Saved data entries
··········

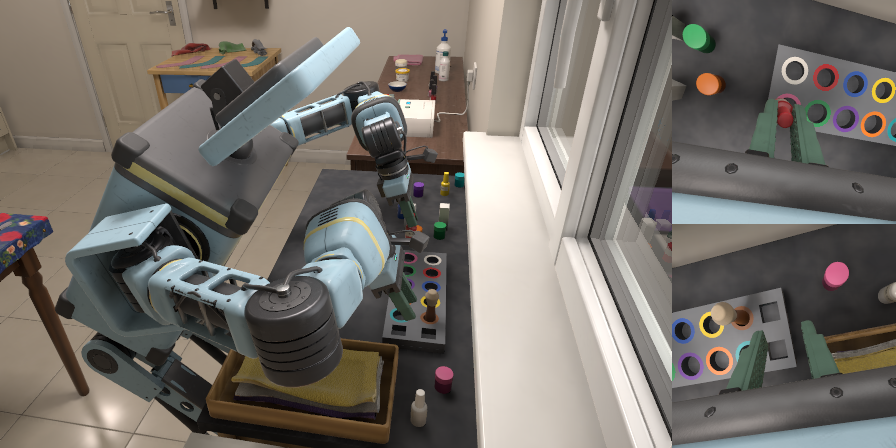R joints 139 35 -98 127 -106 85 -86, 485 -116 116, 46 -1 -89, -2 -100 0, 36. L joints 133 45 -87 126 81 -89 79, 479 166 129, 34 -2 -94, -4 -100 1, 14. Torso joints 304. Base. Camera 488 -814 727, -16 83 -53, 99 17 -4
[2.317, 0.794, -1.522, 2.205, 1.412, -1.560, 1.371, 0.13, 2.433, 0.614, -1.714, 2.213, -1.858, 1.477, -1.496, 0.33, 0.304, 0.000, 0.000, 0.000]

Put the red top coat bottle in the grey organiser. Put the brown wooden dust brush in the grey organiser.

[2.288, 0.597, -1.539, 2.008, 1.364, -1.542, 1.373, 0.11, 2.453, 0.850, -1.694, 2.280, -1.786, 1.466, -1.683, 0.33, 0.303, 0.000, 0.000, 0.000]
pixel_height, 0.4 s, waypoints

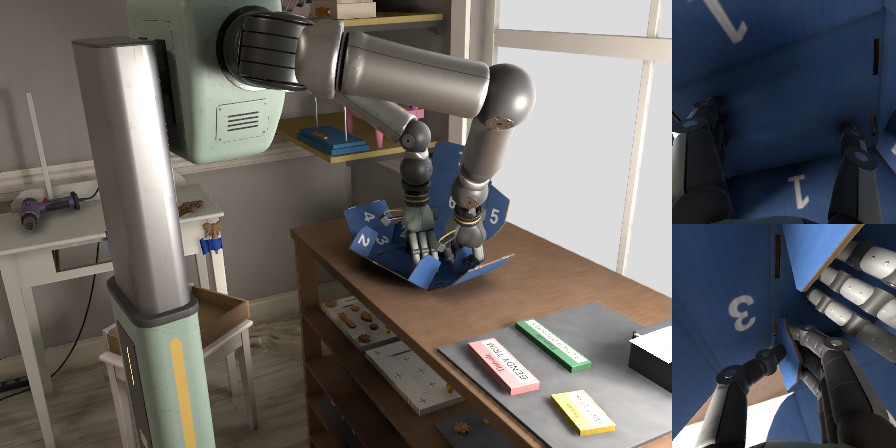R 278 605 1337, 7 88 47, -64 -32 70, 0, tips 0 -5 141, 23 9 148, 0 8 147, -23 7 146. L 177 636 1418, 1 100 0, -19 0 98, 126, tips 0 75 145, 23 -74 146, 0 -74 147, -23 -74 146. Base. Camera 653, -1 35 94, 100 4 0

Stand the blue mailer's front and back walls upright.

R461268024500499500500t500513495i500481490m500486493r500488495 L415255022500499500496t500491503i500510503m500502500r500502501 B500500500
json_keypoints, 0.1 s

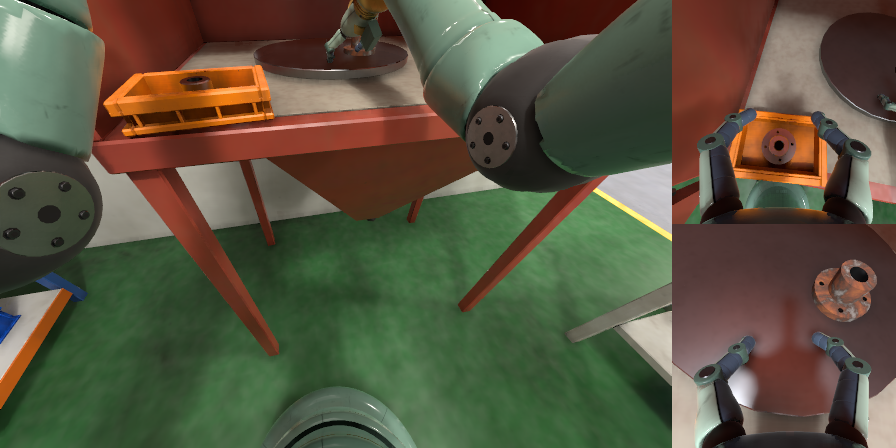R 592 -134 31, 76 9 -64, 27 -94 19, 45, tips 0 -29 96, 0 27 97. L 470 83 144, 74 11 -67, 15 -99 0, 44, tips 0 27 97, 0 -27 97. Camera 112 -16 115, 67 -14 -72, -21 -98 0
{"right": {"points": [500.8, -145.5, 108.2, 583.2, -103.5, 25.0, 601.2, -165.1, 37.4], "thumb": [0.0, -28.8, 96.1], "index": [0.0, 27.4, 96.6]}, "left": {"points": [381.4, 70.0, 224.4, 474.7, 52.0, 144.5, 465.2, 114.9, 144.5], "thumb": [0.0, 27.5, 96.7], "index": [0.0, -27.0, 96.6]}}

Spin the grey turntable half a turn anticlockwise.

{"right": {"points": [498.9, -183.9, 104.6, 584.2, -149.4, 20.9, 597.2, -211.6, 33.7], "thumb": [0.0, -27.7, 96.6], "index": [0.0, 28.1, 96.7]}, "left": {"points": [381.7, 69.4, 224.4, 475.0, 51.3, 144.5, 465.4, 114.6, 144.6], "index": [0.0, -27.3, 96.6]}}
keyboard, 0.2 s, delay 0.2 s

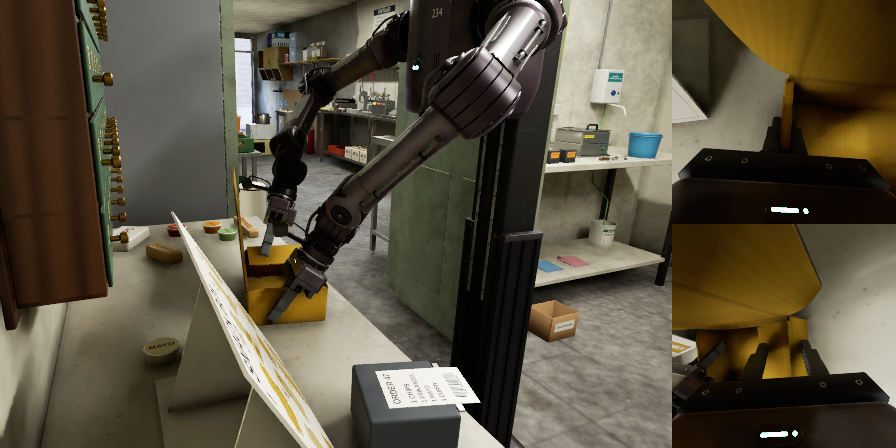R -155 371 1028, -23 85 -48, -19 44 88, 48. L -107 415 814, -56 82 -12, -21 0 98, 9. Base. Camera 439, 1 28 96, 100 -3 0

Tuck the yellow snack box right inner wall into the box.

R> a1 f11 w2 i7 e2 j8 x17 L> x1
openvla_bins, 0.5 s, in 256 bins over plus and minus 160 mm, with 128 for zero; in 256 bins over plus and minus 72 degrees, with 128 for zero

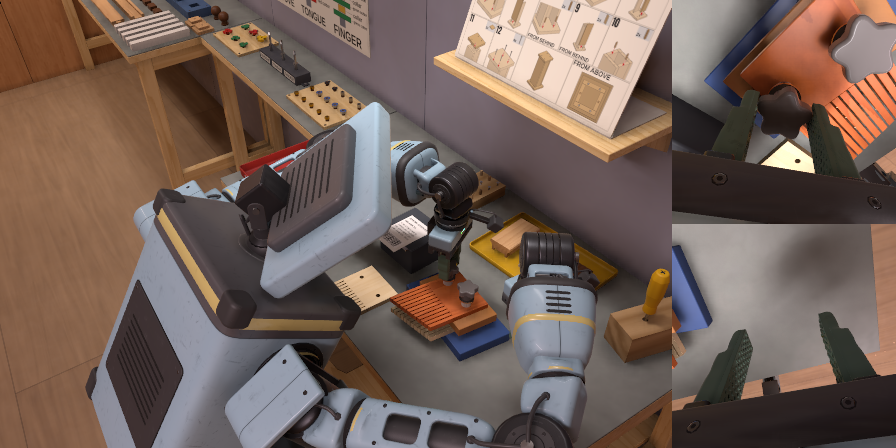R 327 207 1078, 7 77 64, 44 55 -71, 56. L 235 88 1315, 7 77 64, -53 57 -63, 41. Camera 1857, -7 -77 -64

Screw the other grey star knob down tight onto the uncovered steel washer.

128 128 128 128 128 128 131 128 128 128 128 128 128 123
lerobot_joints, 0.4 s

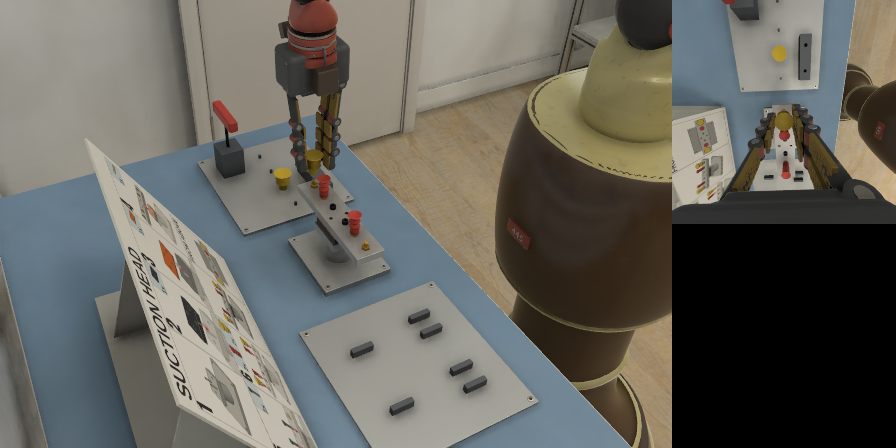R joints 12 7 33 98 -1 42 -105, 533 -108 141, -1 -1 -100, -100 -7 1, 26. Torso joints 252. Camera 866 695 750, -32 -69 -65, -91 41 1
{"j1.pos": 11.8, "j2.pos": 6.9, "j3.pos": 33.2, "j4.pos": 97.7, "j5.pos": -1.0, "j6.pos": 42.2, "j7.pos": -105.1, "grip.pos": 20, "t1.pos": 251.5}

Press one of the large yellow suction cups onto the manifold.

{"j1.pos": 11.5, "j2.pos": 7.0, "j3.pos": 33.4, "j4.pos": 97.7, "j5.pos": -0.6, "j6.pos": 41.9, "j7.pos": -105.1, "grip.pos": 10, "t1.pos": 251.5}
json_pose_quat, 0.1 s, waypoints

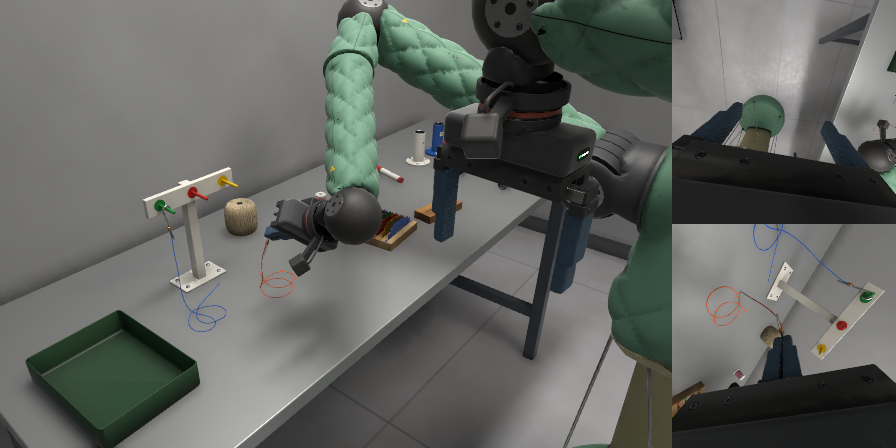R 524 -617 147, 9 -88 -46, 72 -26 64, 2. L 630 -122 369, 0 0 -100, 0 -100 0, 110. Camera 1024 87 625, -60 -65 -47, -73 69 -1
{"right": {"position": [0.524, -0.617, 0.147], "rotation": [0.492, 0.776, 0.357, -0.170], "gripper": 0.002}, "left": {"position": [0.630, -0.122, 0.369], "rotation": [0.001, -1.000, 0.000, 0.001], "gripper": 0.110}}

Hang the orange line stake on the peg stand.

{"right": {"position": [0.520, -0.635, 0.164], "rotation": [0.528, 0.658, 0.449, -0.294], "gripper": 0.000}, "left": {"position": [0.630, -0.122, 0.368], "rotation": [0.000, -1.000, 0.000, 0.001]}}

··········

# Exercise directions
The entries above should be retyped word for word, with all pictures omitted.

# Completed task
R joints 139 35 -98 127 -106 85 -86, 485 -116 116, 46 -1 -89, -2 -100 0, 36. L joints 133 45 -87 126 81 -89 79, 479 166 129, 34 -2 -94, -4 -100 1, 14. Torso joints 304. Base. Camera 488 -814 727, -16 83 -53, 99 17 -4
[2.317, 0.794, -1.522, 2.205, 1.412, -1.560, 1.371, 0.13, 2.433, 0.614, -1.714, 2.213, -1.858, 1.477, -1.496, 0.33, 0.304, 0.000, 0.000, 0.000]

Put the red top coat bottle in the grey organiser. Put the brown wooden dust brush in the grey organiser.

[2.288, 0.597, -1.539, 2.008, 1.364, -1.542, 1.373, 0.11, 2.453, 0.850, -1.694, 2.280, -1.786, 1.466, -1.683, 0.33, 0.303, 0.000, 0.000, 0.000]
pixel_height, 0.4 s, waypoints

R 278 605 1337, 7 88 47, -64 -32 70, 0, tips 0 -5 141, 23 9 148, 0 8 147, -23 7 146. L 177 636 1418, 1 100 0, -19 0 98, 126, tips 0 75 145, 23 -74 146, 0 -74 147, -23 -74 146. Base. Camera 653, -1 35 94, 100 4 0

Stand the blue mailer's front and back walls upright.

R461268024500499500500t500513495i500481490m500486493r500488495 L415255022500499500496t500491503i500510503m500502500r500502501 B500500500
json_keypoints, 0.1 s

R 592 -134 31, 76 9 -64, 27 -94 19, 45, tips 0 -29 96, 0 27 97. L 470 83 144, 74 11 -67, 15 -99 0, 44, tips 0 27 97, 0 -27 97. Camera 112 -16 115, 67 -14 -72, -21 -98 0
{"right": {"points": [500.8, -145.5, 108.2, 583.2, -103.5, 25.0, 601.2, -165.1, 37.4], "thumb": [0.0, -28.8, 96.1], "index": [0.0, 27.4, 96.6]}, "left": {"points": [381.4, 70.0, 224.4, 474.7, 52.0, 144.5, 465.2, 114.9, 144.5], "thumb": [0.0, 27.5, 96.7], "index": [0.0, -27.0, 96.6]}}

Spin the grey turntable half a turn anticlockwise.

{"right": {"points": [498.9, -183.9, 104.6, 584.2, -149.4, 20.9, 597.2, -211.6, 33.7], "thumb": [0.0, -27.7, 96.6], "index": [0.0, 28.1, 96.7]}, "left": {"points": [381.7, 69.4, 224.4, 475.0, 51.3, 144.5, 465.4, 114.6, 144.6], "index": [0.0, -27.3, 96.6]}}
keyboard, 0.2 s, delay 0.2 s

R -155 371 1028, -23 85 -48, -19 44 88, 48. L -107 415 814, -56 82 -12, -21 0 98, 9. Base. Camera 439, 1 28 96, 100 -3 0

Tuck the yellow snack box right inner wall into the box.

R> a1 f11 w2 i7 e2 j8 x17 L> x1
openvla_bins, 0.5 s, in 256 bins over plus and minus 160 mm, with 128 for zero; in 256 bins over plus and minus 72 degrees, with 128 for zero

R 327 207 1078, 7 77 64, 44 55 -71, 56. L 235 88 1315, 7 77 64, -53 57 -63, 41. Camera 1857, -7 -77 -64

Screw the other grey star knob down tight onto the uncovered steel washer.

128 128 128 128 128 128 131 128 128 128 128 128 128 123
lerobot_joints, 0.4 s

R joints 12 7 33 98 -1 42 -105, 533 -108 141, -1 -1 -100, -100 -7 1, 26. Torso joints 252. Camera 866 695 750, -32 -69 -65, -91 41 1
{"j1.pos": 11.8, "j2.pos": 6.9, "j3.pos": 33.2, "j4.pos": 97.7, "j5.pos": -1.0, "j6.pos": 42.2, "j7.pos": -105.1, "grip.pos": 20, "t1.pos": 251.5}

Press one of the large yellow suction cups onto the manifold.

{"j1.pos": 11.5, "j2.pos": 7.0, "j3.pos": 33.4, "j4.pos": 97.7, "j5.pos": -0.6, "j6.pos": 41.9, "j7.pos": -105.1, "grip.pos": 10, "t1.pos": 251.5}
json_pose_quat, 0.1 s, waypoints

R 524 -617 147, 9 -88 -46, 72 -26 64, 2. L 630 -122 369, 0 0 -100, 0 -100 0, 110. Camera 1024 87 625, -60 -65 -47, -73 69 -1
{"right": {"position": [0.524, -0.617, 0.147], "rotation": [0.492, 0.776, 0.357, -0.170], "gripper": 0.002}, "left": {"position": [0.630, -0.122, 0.369], "rotation": [0.001, -1.000, 0.000, 0.001], "gripper": 0.110}}

Hang the orange line stake on the peg stand.

{"right": {"position": [0.520, -0.635, 0.164], "rotation": [0.528, 0.658, 0.449, -0.294], "gripper": 0.000}, "left": {"position": [0.630, -0.122, 0.368], "rotation": [0.000, -1.000, 0.000, 0.001]}}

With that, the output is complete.